Secondly, the L40s also target enterprise customers who don’t require large parameter models like ChatGPT. Instead, it focuses on more compact AI training applications in various specialized fields, with parameter counts ranging from tens of billions to under a hundred billion. They can also address edge AI inference or image analysis tasks. Additionally, in light of potential geopolitical issues that might disrupt the supply of the high-end GPU H series for Chinese customers, the L40s can serve as an alternative. As for lower-tier GPUs, NVIDIA highlights the L4 or T4 series, which are designed for real-time AI inference or image analysis in edge AI servers. These GPUs underscore affordability while maintaining a high-cost-performance ratio.

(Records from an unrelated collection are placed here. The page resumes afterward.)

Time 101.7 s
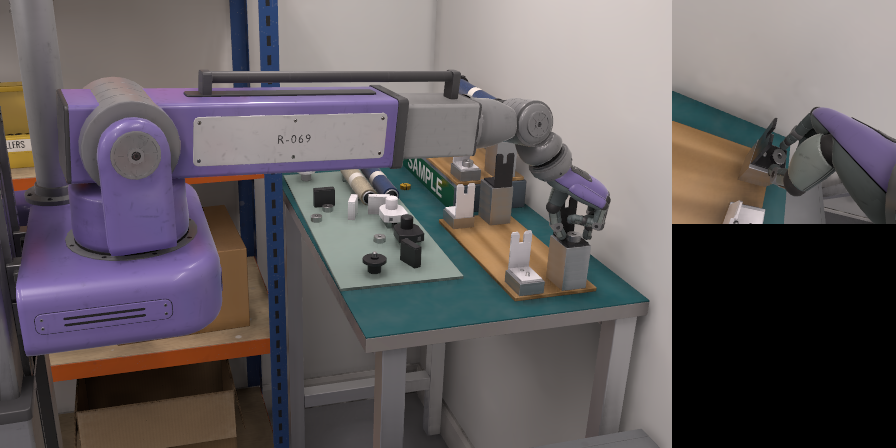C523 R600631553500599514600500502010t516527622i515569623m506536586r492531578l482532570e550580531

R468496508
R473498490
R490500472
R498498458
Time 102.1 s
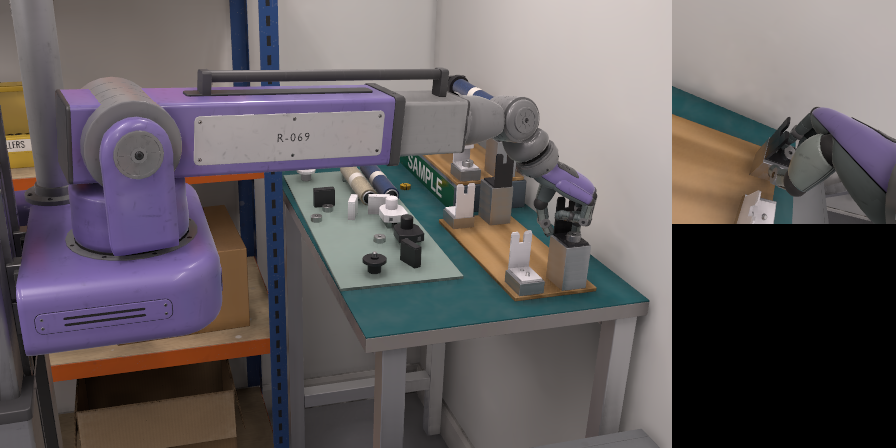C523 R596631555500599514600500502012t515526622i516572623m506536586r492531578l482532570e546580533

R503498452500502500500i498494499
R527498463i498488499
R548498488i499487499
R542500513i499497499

HGX and MGX AI server reference architectures are set to be NVIDIA’s main weapons for AI solutions in 2H23
TrendForce notes that recently, NVIDIA has not only refined its product positioning for its core AI chip GPU but has also actively promoted its HGX and MGX solutions. Although this approach isn’t new in the server industry, NVIDIA has the opportunity to solidify its leading position with this strategy. The key is NVIDIA’s absolute leadership stemming from its extensive integration of its GPU and CUDA platform—establishing a comprehensive AI ecosystem. As a result, NVIDIA has considerable negotiating power with existing server supply chains. Consequently, ODMs like Inventec, Quanta, FII, Wistron, and Wiwynn, as well as brands such as Dell, Supermicro, and Gigabyte, are encouraged to follow NVIDIA’s HGX or MGX reference designs. However, they must undergo NVIDIA’s hardware and software certification process for these AI server reference architectures. Leveraging this, NVIDIA can bundle and offer integrated solutions like its Arm CPU Grace, NPU, and AI Cloud Foundation.

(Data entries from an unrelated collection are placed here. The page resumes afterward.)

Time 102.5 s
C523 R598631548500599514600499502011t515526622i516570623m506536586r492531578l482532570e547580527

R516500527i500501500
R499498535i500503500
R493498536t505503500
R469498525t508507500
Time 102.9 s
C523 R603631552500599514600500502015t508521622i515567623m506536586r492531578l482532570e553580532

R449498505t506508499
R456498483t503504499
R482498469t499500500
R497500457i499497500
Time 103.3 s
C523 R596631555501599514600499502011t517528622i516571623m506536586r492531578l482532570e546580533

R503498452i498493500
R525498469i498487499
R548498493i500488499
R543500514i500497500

It’s worth noting that for ODMs or OEMs, given that NVIDIA is expected to make significant achievements in the AI server market for CSPs from 2023 to 2024, there will likely be a boost in overall shipment volume and revenue growth of AI servers. However, with NVIDIA’s strategic introduction of standardized AI server architectures like HGX or MGX, the core product architecture for AI servers among ODMs and others will become more homogenized. This will intensify the competition among them as they vie for orders from CSPs. Furthermore, it’s been observed that large CSPs such as Google and AWS are leaning toward adopting in-house ASIC AI accelerator chips in the future, meaning there’s a potential threat to a portion of NVIDIA’s GPU market. This is likely one of the reasons NVIDIA continues to roll out GPUs with varied positioning and comprehensive solutions. They aim to further expand their AI business aggressively to Tier-2 data centers (like CoreWeave) and edge enterprise clients.